The difference is that glibc.cpu.name and glibc.cpu.hwcaps are
conceptually generic tunables, i.e. there is a reasonable chance that
couple of releases down the line another architecture may want to
provide tuning facility for CPUs by name or by HWCAPS. The
cached_memopt one is not very clear to me and seems more like something
that is only useful on power8. x86-specific tunables i,e, where the
concept is not currently applicable for other architectures
(x86_l2_temporal_threshold) are prefixed with x86_*.
Notice the optimization is not specific to a CPU, but specific to an user
scenario (cacheable memory). In other words, the optimization can't be used
whenever PPC_FEATURE2_ARCH_2_07 because it could downgrade the performance when
cache-inhibited memory is being used.
Ahh OK, I got thrown off by the fact that there's a separate routine for
it and assumed that it is Power8-specific.
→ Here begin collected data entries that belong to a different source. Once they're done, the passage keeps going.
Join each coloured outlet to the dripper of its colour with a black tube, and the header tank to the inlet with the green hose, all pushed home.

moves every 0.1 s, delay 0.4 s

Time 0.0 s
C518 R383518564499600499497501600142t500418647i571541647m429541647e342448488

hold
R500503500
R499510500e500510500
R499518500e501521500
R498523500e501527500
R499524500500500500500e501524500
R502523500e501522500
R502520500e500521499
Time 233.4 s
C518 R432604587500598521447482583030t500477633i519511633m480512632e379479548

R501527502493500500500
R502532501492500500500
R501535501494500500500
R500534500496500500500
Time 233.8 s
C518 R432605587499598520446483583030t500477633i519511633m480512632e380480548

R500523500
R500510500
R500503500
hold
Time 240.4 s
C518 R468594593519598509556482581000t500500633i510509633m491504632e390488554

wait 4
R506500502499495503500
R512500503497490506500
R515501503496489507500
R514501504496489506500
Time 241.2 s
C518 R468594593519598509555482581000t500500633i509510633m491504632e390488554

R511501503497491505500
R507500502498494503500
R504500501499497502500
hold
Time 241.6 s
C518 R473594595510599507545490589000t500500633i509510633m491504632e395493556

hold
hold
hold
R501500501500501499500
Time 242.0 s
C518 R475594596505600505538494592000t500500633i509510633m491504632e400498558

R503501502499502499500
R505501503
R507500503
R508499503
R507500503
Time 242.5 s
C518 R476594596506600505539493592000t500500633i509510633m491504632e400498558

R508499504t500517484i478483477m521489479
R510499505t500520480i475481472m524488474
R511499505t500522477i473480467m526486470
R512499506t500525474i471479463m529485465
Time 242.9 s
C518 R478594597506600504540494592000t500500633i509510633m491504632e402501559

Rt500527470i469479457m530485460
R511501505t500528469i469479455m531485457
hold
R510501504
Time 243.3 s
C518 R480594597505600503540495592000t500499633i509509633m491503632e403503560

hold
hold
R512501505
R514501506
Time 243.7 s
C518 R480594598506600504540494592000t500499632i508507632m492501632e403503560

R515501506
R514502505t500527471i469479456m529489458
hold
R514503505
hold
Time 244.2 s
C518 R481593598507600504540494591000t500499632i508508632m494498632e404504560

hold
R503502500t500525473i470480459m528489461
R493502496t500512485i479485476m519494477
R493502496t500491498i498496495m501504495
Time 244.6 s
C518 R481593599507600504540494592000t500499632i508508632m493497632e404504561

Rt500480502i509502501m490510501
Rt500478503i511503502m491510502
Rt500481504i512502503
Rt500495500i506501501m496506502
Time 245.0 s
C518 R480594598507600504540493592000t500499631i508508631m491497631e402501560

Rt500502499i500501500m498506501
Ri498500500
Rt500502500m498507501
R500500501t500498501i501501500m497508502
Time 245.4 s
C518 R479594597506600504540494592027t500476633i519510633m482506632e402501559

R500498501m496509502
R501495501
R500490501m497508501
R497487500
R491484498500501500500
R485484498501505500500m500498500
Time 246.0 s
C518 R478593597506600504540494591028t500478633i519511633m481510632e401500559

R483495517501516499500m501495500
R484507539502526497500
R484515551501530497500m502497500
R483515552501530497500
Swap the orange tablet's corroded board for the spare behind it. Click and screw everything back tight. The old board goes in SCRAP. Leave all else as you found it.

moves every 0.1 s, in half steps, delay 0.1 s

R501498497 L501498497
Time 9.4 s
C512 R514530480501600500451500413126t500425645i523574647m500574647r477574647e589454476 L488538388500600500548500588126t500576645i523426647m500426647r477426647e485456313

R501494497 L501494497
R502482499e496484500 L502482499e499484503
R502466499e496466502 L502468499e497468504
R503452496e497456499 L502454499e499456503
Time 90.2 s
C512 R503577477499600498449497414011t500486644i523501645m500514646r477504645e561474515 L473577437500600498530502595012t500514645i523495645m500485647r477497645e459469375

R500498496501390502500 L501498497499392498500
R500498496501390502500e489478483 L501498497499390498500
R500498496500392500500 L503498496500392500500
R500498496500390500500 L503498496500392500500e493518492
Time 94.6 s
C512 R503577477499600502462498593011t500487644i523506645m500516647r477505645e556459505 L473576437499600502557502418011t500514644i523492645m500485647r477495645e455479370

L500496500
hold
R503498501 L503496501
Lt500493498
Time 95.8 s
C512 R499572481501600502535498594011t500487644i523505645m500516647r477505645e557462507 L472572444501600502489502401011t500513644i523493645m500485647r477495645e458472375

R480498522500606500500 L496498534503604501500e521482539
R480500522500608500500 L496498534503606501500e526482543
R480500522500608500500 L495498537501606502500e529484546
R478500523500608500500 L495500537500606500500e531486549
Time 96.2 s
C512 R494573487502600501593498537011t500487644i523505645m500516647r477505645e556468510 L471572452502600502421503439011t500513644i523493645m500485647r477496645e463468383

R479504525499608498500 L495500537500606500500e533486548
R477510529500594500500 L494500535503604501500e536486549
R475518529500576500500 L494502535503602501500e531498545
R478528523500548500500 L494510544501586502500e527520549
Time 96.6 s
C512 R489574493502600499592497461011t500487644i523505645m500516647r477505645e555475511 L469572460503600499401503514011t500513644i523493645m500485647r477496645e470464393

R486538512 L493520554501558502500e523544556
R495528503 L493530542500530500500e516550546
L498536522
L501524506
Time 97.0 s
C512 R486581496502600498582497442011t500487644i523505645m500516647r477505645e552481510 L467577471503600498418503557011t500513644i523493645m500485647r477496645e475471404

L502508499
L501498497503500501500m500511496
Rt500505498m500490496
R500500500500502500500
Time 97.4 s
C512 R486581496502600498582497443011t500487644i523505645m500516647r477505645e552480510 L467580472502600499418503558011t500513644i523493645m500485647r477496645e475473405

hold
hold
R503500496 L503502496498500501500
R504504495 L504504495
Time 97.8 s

I have a different concern
then; a tunable is process-wide so the cached_memopt tunable essentially
assumes that the entire process is using cache-inhibited memory. Is
that a reasonable assumption? In my experience a typical process would
have only a set of structures in cache-inhibited memory and most of it
would be regular memory. In that sense it looks more like a tradeoff
hack and it would be nice to consider alternatives. Here are a couple I
can think of off the top of my head:
1. A new relocation that overlays on top of ifuncs and allows selection
of routines based on specific properties. I have had this idea for a
while but no time to implement it and it has much more general scope
than memory type; for example memory alignment could also be a factor to
short-cut parts of string routines at compile time itself. It does not
have the runtime flexibility of a tunable but is probably far more
configurable.
2. If there is a correlation to size then implement something similar to
the x86 temporal_threshold tunable. This is probably just as good or
bad as setting a cached_memopt flag but has the effect of generalizing
what was a tunable.
What do you think?
Siddhesh